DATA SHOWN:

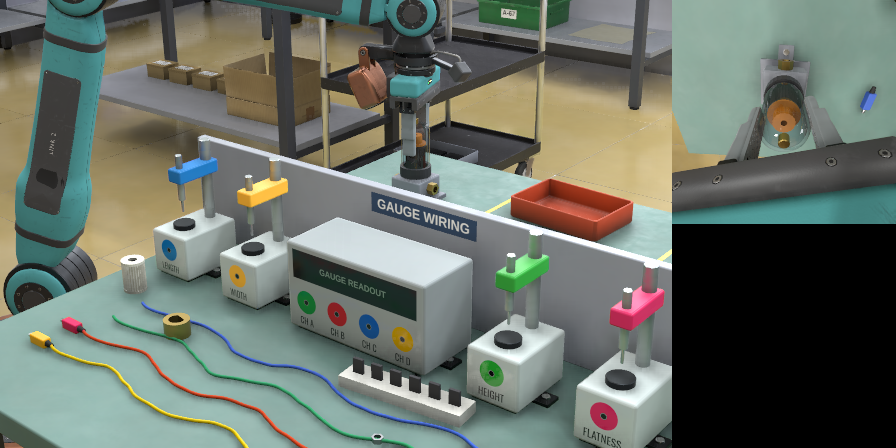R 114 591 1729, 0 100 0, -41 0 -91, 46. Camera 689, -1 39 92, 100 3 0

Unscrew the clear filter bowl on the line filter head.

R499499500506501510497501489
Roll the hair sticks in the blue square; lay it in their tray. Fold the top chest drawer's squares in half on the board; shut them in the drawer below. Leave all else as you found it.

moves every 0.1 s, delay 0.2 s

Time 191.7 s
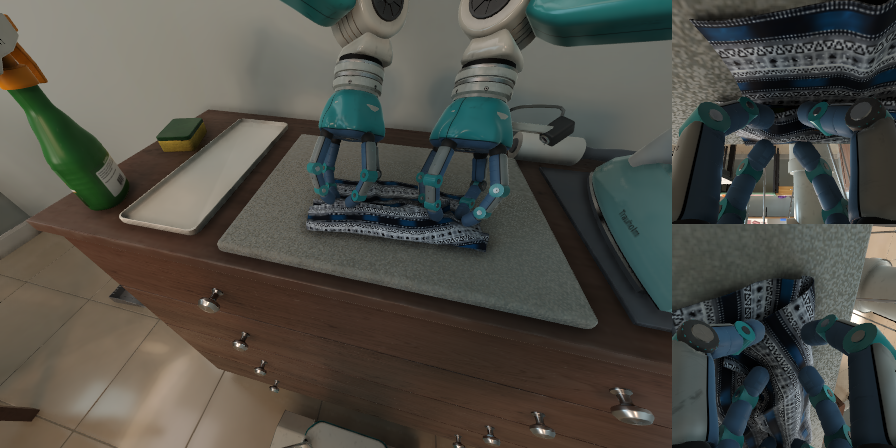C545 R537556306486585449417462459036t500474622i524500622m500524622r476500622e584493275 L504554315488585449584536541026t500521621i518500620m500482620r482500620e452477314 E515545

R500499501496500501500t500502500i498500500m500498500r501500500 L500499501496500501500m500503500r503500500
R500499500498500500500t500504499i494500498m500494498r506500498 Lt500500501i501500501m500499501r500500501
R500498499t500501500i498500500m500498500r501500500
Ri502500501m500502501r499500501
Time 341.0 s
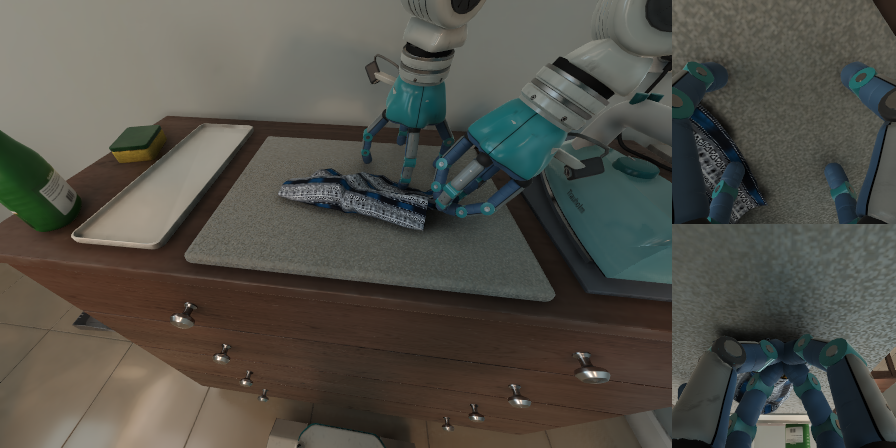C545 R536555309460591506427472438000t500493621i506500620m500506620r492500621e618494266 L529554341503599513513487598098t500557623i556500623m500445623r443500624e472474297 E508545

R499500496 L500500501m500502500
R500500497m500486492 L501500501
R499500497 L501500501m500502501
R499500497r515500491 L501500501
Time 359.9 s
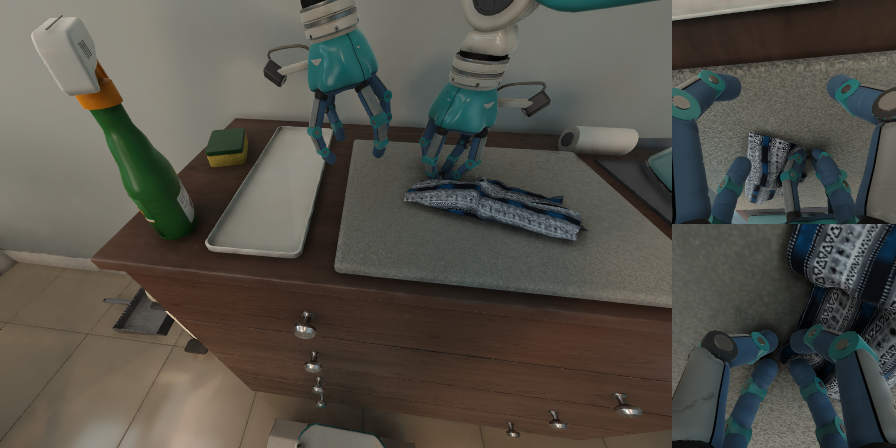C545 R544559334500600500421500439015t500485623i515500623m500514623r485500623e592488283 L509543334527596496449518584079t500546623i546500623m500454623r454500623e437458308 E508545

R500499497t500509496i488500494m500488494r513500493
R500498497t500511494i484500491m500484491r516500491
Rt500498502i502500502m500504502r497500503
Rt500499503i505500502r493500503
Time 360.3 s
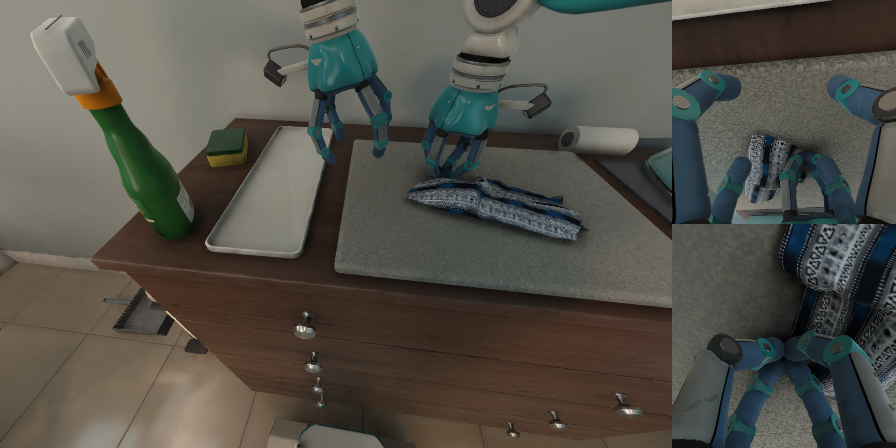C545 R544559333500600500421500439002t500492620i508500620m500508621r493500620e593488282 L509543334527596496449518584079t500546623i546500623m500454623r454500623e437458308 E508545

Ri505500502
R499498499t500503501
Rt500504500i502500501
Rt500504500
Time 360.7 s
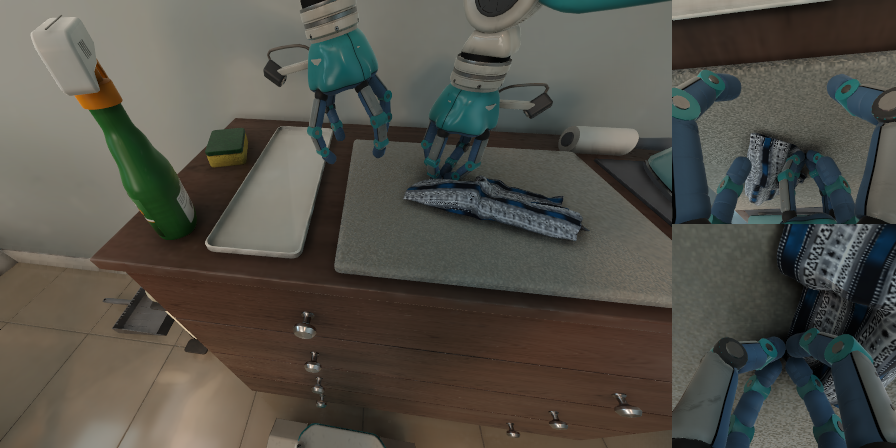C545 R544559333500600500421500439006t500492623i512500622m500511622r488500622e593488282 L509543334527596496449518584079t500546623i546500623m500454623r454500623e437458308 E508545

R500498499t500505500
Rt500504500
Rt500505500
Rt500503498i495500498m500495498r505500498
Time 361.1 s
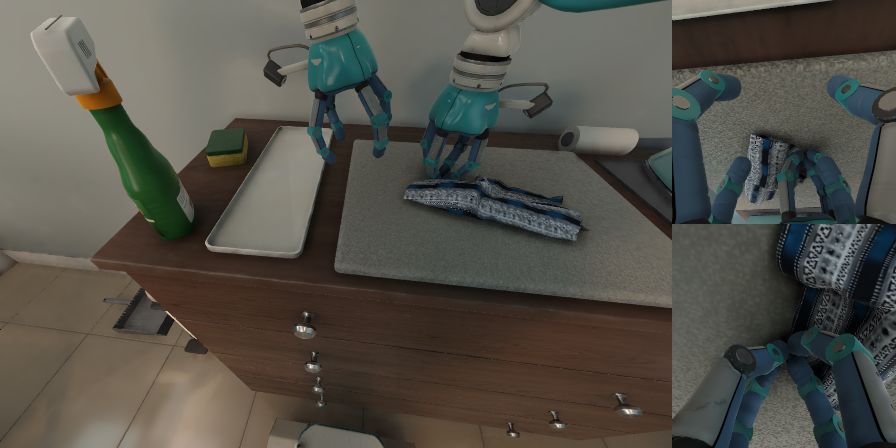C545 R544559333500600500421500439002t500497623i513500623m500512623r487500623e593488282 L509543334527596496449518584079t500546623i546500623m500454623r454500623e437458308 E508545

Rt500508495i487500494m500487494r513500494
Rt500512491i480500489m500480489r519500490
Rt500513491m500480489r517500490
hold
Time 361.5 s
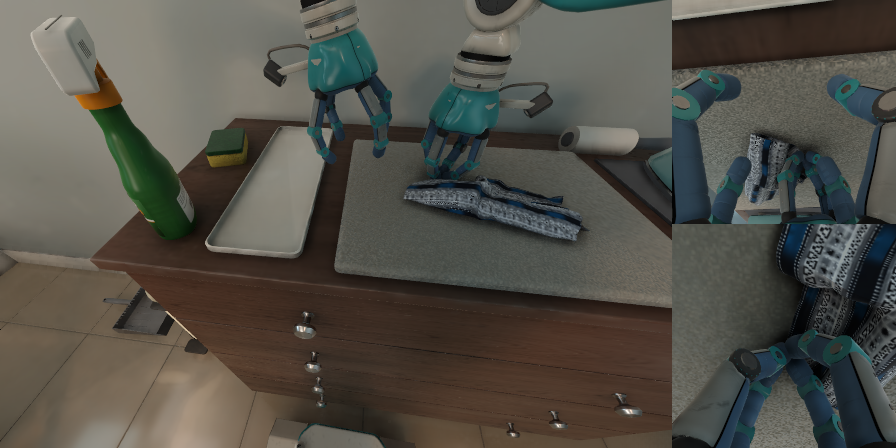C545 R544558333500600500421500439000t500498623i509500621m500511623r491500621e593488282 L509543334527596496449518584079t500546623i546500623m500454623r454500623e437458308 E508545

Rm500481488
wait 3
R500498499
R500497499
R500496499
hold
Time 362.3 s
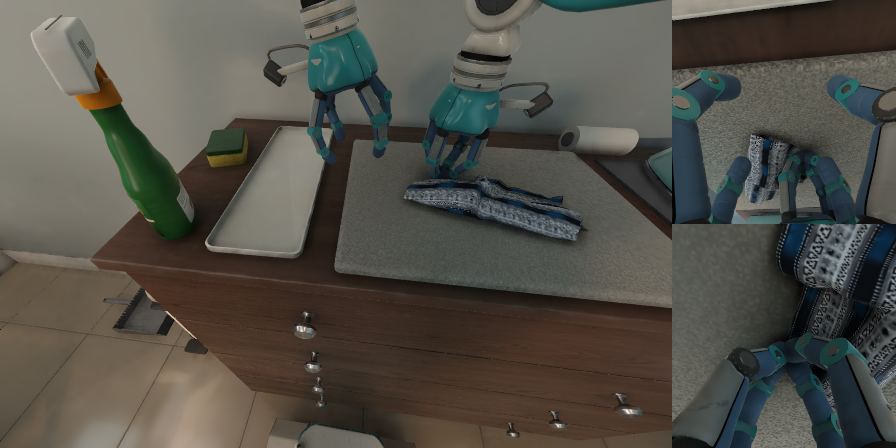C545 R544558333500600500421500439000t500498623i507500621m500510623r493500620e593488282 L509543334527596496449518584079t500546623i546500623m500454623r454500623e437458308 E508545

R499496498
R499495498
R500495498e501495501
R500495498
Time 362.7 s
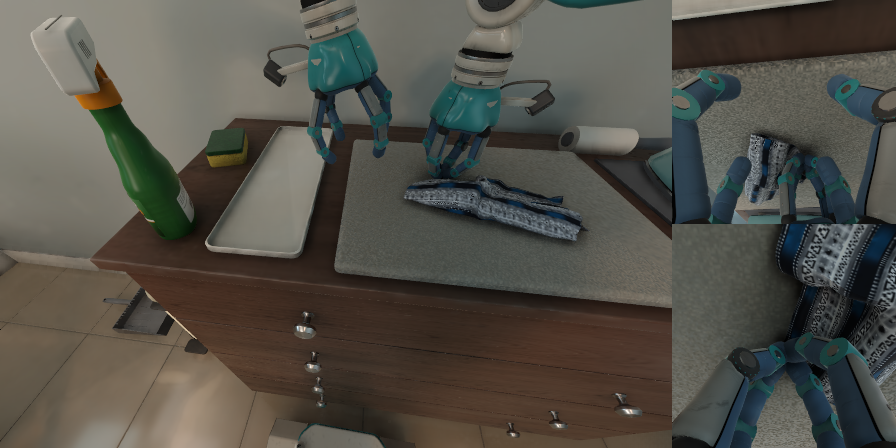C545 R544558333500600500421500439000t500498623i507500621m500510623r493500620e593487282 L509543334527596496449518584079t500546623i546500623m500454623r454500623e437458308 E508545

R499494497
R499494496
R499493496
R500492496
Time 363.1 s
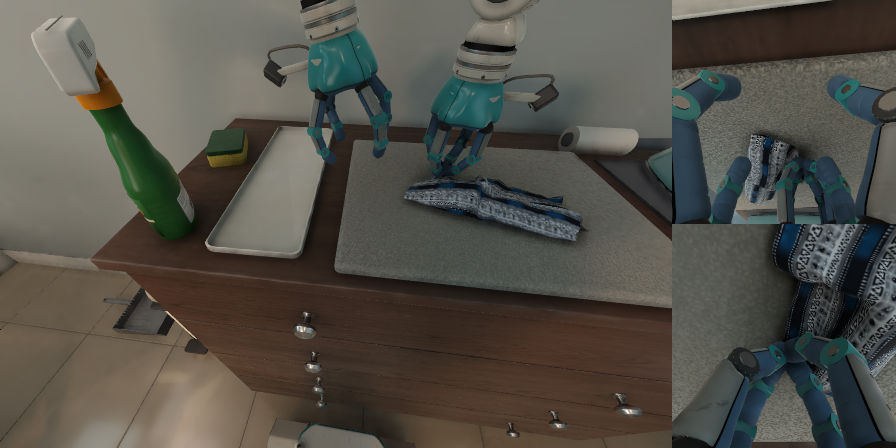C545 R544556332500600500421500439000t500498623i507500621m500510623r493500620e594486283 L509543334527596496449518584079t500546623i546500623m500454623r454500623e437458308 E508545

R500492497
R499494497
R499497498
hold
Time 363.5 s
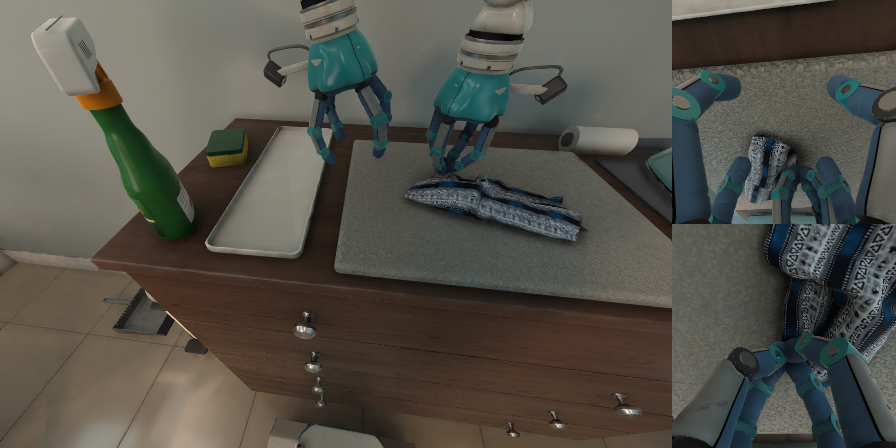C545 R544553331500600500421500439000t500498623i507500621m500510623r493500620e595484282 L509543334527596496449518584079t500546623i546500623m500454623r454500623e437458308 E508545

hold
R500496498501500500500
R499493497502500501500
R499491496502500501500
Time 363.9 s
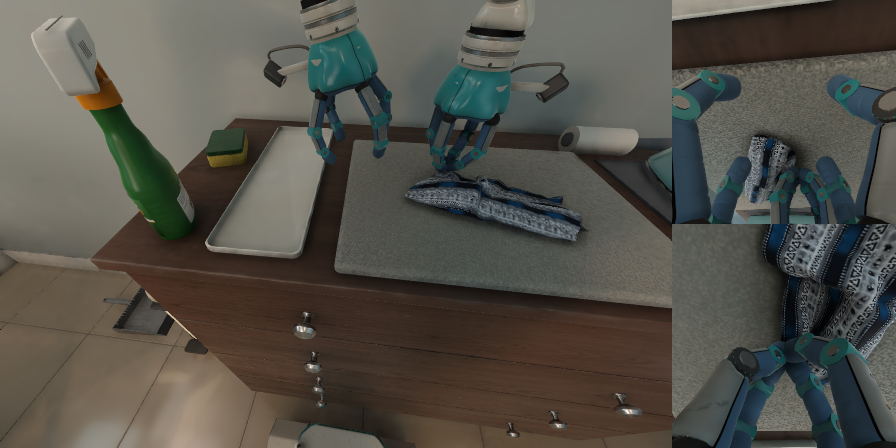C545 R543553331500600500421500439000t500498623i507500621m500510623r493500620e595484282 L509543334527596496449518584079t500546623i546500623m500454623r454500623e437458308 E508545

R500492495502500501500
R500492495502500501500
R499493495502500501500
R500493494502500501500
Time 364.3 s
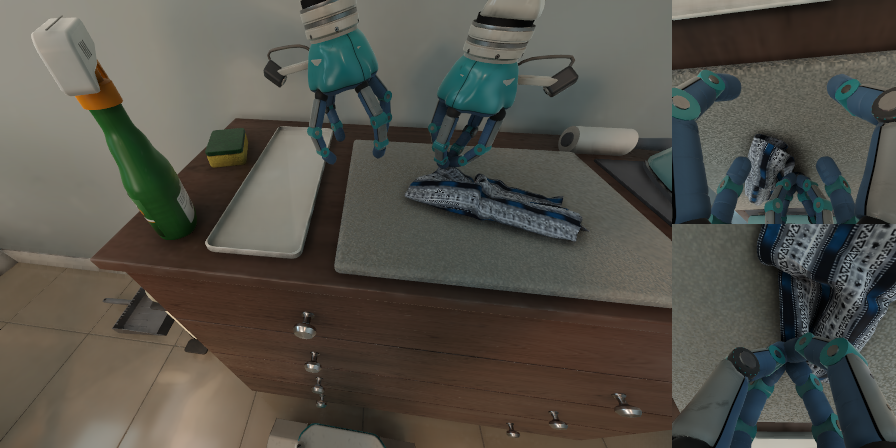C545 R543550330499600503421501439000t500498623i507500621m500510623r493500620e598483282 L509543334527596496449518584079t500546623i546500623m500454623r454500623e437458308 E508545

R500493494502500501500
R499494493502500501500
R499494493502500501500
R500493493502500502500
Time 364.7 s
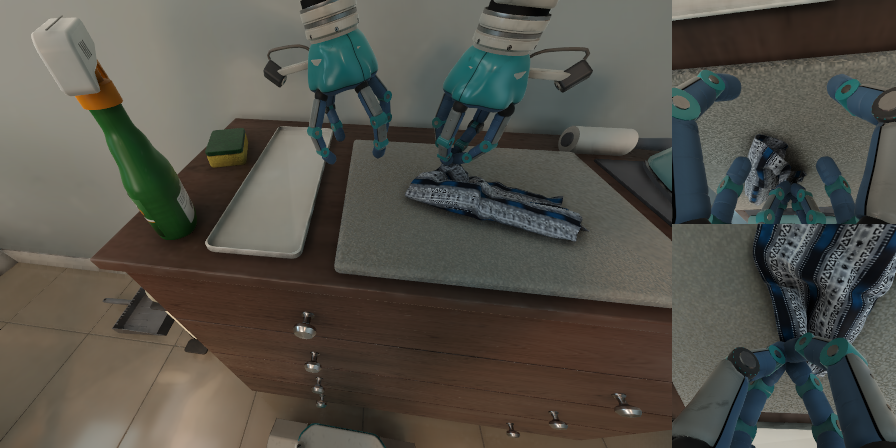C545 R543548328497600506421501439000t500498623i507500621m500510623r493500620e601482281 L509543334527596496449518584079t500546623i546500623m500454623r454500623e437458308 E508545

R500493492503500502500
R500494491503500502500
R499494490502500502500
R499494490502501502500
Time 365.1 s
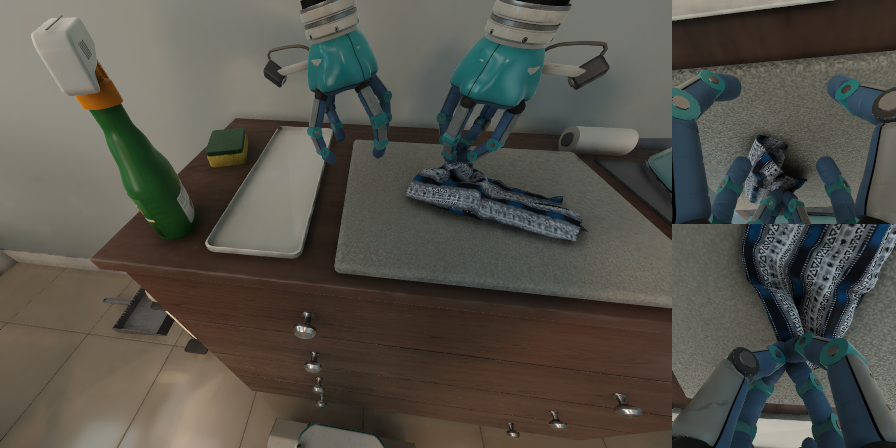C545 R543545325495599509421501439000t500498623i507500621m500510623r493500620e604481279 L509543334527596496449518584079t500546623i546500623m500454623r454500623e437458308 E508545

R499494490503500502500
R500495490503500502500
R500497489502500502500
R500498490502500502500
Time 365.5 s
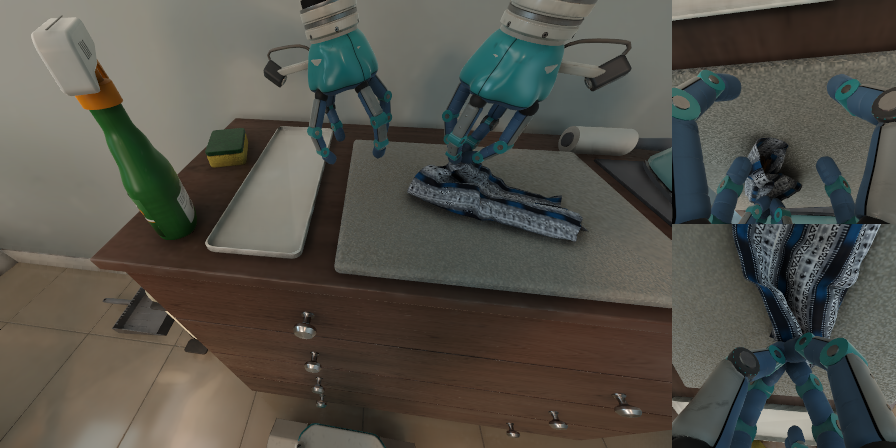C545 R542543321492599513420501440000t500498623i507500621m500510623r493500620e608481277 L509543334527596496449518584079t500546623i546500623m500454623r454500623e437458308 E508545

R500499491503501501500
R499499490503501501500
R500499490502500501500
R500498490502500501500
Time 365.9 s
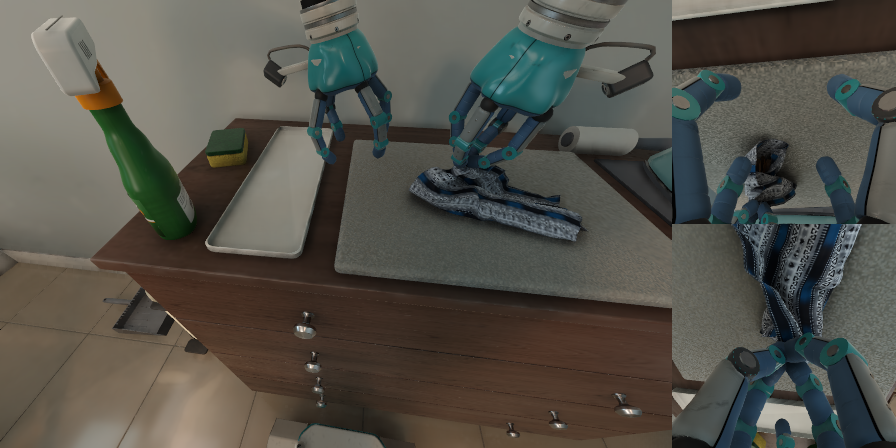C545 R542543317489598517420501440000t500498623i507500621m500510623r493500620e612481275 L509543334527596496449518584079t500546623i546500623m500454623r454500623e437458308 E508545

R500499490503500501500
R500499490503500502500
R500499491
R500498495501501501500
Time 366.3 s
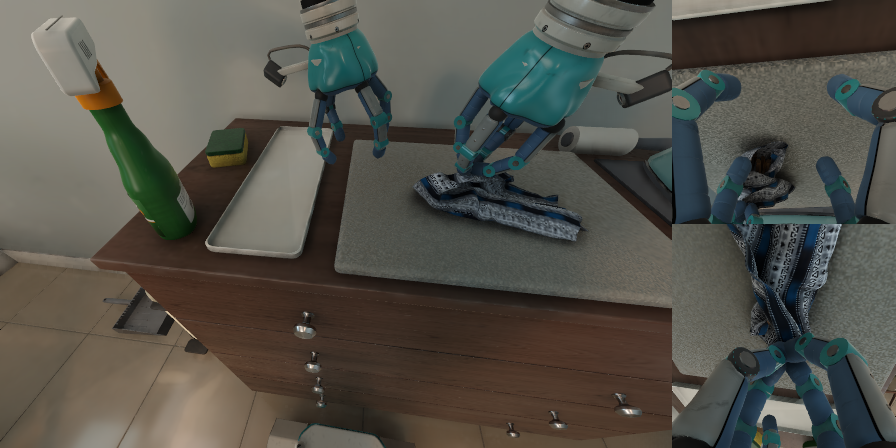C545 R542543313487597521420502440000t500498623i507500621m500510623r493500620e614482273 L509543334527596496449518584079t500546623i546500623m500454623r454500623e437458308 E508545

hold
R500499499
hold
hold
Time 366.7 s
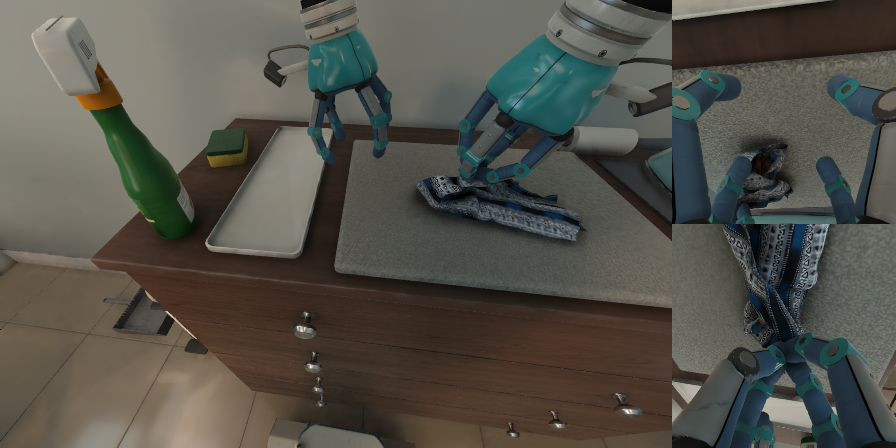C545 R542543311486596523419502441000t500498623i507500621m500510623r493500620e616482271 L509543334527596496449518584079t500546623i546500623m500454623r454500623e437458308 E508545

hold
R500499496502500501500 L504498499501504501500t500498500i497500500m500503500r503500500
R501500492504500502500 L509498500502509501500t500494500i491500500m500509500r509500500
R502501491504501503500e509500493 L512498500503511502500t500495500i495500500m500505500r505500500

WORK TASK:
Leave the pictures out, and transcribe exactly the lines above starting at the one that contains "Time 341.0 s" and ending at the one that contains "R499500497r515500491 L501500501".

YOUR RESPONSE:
Time 341.0 s
C545 R536555309460591506427472438000t500493621i506500620m500506620r492500621e618494266 L529554341503599513513487598098t500557623i556500623m500445623r443500624e472474297 E508545

R499500496 L500500501m500502500
R500500497m500486492 L501500501
R499500497 L501500501m500502501
R499500497r515500491 L501500501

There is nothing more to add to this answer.